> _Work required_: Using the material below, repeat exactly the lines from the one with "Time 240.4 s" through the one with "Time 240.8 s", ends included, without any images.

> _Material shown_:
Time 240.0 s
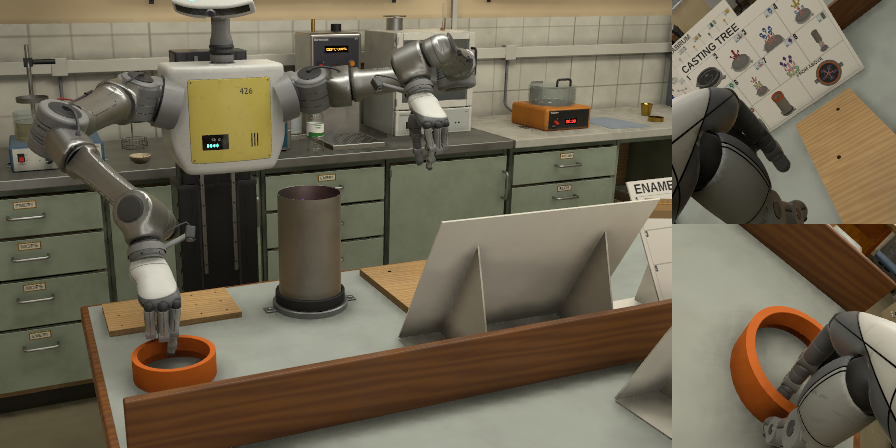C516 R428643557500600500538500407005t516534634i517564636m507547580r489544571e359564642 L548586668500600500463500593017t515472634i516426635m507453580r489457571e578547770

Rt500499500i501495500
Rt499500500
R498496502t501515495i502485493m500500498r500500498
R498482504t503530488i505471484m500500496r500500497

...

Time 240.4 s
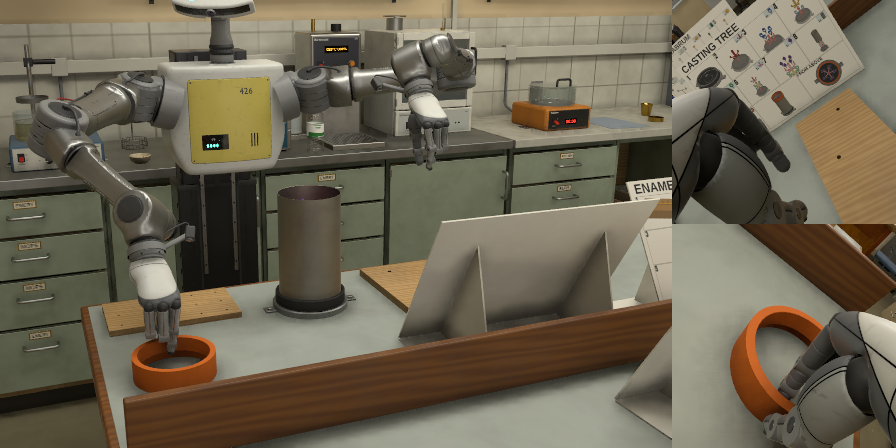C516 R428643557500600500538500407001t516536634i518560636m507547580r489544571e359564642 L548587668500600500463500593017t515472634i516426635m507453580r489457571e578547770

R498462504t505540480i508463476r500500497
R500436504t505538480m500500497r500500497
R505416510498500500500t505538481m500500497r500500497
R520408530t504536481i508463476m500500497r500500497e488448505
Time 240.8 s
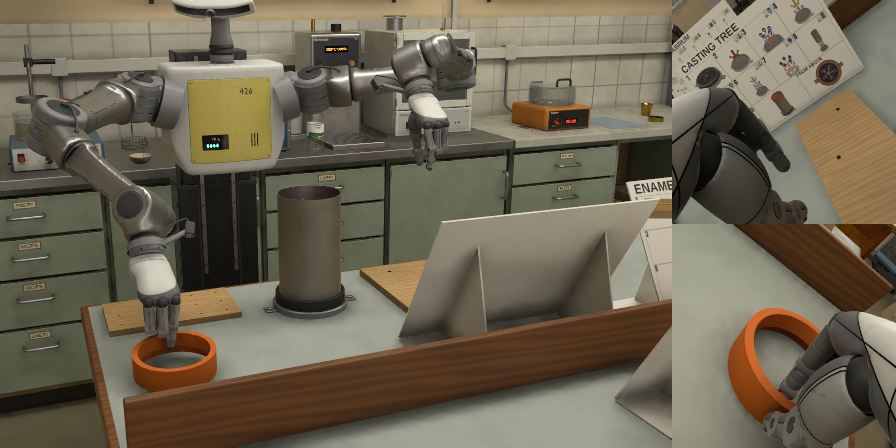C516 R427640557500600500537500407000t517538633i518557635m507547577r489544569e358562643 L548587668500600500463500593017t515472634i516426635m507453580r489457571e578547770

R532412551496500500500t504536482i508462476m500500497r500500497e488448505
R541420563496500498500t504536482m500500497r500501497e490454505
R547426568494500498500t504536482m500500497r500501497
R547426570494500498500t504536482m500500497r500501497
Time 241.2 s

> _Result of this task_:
Time 240.4 s
C516 R428643557500600500538500407001t516536634i518560636m507547580r489544571e359564642 L548587668500600500463500593017t515472634i516426635m507453580r489457571e578547770

R498462504t505540480i508463476r500500497
R500436504t505538480m500500497r500500497
R505416510498500500500t505538481m500500497r500500497
R520408530t504536481i508463476m500500497r500500497e488448505
Time 240.8 s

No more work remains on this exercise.